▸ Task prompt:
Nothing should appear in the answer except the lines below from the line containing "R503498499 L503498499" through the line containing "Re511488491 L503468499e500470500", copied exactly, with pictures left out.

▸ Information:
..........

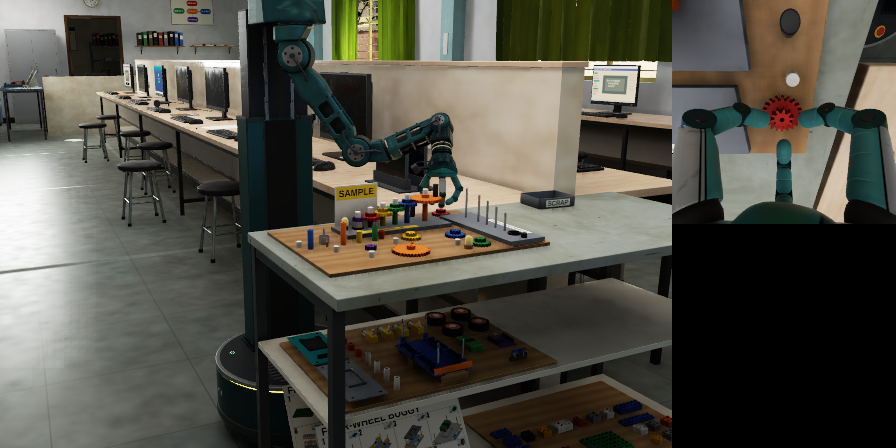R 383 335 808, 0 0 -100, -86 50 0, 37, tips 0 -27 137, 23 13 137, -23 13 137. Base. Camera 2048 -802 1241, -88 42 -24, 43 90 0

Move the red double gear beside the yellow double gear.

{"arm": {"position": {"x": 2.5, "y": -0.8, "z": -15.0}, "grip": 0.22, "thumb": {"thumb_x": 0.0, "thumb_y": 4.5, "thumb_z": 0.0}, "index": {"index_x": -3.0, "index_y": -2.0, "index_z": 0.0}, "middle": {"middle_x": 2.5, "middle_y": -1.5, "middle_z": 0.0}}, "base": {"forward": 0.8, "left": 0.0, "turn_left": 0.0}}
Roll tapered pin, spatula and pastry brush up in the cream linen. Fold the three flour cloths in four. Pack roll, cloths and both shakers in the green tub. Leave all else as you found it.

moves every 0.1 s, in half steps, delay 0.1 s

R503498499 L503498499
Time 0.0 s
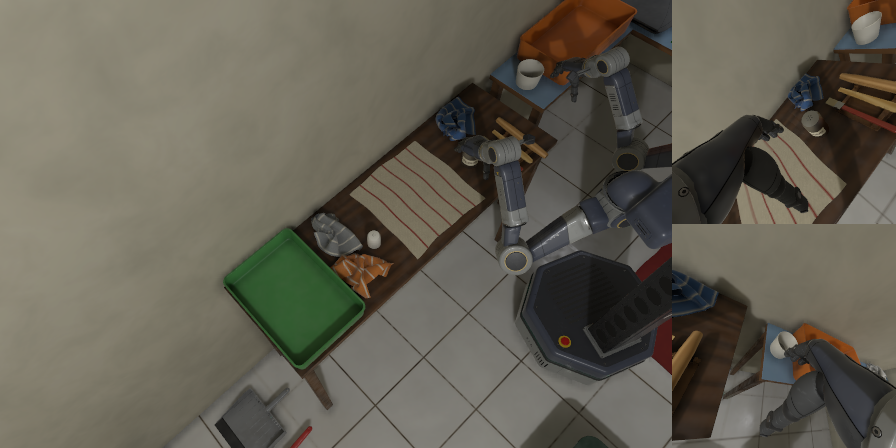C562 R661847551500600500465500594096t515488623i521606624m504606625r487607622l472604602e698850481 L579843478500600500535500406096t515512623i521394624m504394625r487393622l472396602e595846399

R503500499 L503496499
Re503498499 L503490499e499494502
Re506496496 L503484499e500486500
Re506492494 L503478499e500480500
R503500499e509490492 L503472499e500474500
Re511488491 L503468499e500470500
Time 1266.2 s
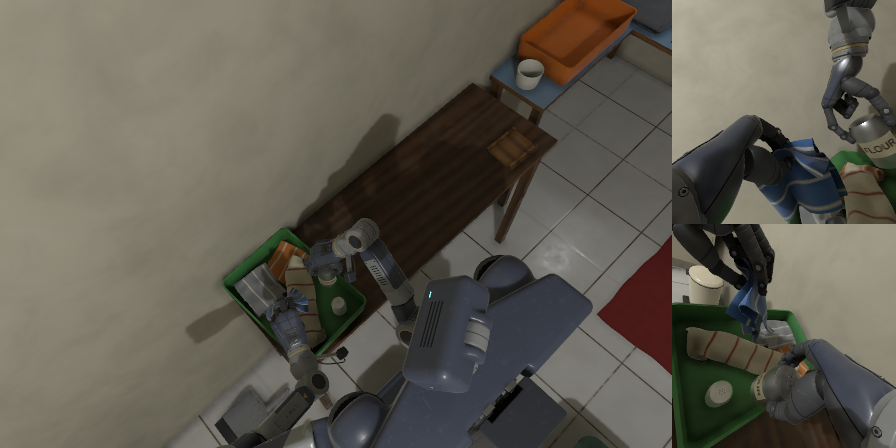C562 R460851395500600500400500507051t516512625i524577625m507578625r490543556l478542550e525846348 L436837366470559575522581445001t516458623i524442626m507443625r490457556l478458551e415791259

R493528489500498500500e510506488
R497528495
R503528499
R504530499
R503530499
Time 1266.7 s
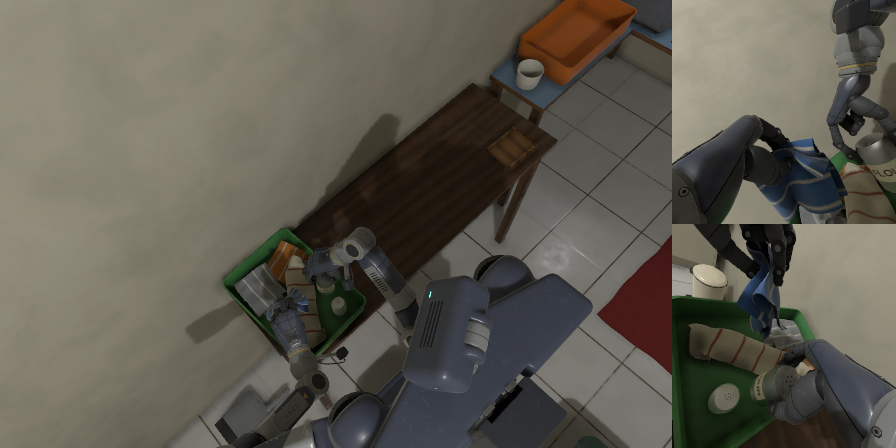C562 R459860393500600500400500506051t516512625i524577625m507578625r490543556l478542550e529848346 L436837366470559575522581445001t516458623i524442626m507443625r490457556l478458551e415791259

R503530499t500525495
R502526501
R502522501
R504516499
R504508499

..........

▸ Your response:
R503498499 L503498499
Time 0.0 s
C562 R661847551500600500465500594096t515488623i521606624m504606625r487607622l472604602e698850481 L579843478500600500535500406096t515512623i521394624m504394625r487393622l472396602e595846399

R503500499 L503496499
Re503498499 L503490499e499494502
Re506496496 L503484499e500486500
Re506492494 L503478499e500480500
R503500499e509490492 L503472499e500474500
Re511488491 L503468499e500470500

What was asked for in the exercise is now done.